It wasn’t obvious at first. A soccer player, her coordination worsened, she ran a little slower. A couple of years later, she had trouble walking up the stairs and felt as if her feet were dragging on the floor.
Kam Redlawsk thought she was clumsy. After all, who hasn’t tripped up the stairs?
Doctors declared six different diagnoses before deciding it wasn’t just a lack of gracefulness. Redlawsk had a rare disease called Hereditary Inclusion Body Myopathies, or HIBM.
HIBM is a rare genetic disorder that causes progressive muscle wasting and weakness. Muscle degeneration usually starts between ages 20 and 30.
First, she used a cane, then leg braces. Now, Redlawsk, 32, depends on a wheelchair more and more. In the past year, since moving to San Francisco, she’s noticed the progression of her disease.
“I’m using a chair to go out in general public,” she said. “I wasn’t doing that in L.A., [I was] walking to the door, to my desk.”
Her condition slowly progressing, Redlawsk reflected on how things have changed since her initial diagnosis.
“Looking over the past 10 years, it’s so weird to see myself, remembering when I was walking, to now,” she said. “It definitely is very hard. … You know the prognosis when you’re living it, having a hard time opening a straw, lifting a hair brush.”
But Redlawsk, who just finished a skydiving trip for her birthday, wasn’t about to let a disease hold her back. She became involved with ARM (Advancement of Research for Myopathies), a nonprofit organization dedicated to finding a cure and increasing awareness of HIBM.
Bike for Kam is a grassroots effort to raise awareness about HIBM and encourage people to donate to ARM. Garza, of Redondo Beach, and Nguyen, of Lakewood, along with other bikers, will ride along the coast from San Francisco to Santa Monica April 25-29. The fundraising for ARM has already begun and they’re hoping to hit $20,000. Potential rides in San Diego and Michigan are also in the works, Redlawsk said.

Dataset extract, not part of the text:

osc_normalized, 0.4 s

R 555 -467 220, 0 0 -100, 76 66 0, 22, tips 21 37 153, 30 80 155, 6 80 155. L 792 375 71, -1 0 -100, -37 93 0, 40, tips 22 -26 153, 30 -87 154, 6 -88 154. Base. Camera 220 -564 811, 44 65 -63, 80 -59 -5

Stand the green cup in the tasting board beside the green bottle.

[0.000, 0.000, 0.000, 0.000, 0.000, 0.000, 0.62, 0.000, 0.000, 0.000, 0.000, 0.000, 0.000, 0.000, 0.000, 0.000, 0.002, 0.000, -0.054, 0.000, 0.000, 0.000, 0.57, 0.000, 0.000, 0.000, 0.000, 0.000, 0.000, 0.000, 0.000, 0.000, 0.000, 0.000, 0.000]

“We’re hoping that the story will touch someone,” she said. “The more people we can get to talk about it, the more successful it can be.”
Nguyen said he and Garza kicked around the idea of a long bike ride, but it wasn't until Redlawsk stepped in and suggested an HIBM angle that the fundraising project began.
"Whatever happens will all be part of the adventure," he said. "Knowing we're doing this for Kam really takes away any intimidation of the 500-mile distance."
Garza's past efforts in the fight against HIBM weren't making enough of a difference, he said.
"This project made me feel like we could make a real contribution, one that could help Kam's odds in the fight," he said.
Nguyen hopes the ride and Redlawsk's story will inspire others to support the cause.
"It is possible to cure and treat HIBM," he said. "Funding and awareness is what holds it back. ... It's not how much each one is donating, it's just that someone is donating."
Redlawsk considers those with HIBM to be underdogs compared to others with well-known conditions. Categorized as a rare/orphan disorder, the disease affects fewer than 200,000 people, but Redlawsk is certain a cure can be found with the right support.
"We can cure this," she said, betting on the fact that people "really do like the underdogs."
Things have certainly changed for Redlawsk in the past year.
“I’ve kind of had to accept the fact I’m going to have to go into the chair,” she said.
But knowing she can do something to help is motivation enough to keep going and help others affected by HIBM, she said. So, at the end of the month, with the help of her friends and supporters, a special bike ride will take place. Riders will end up in Santa Monica after they "bike for hope."
And though her disease is progressing, Redlawsk plans to push back—hard.
“What you are before you become disabled … you’re still that same person,” she said. “I’m still the same person. … I still care about living life, if anything more.”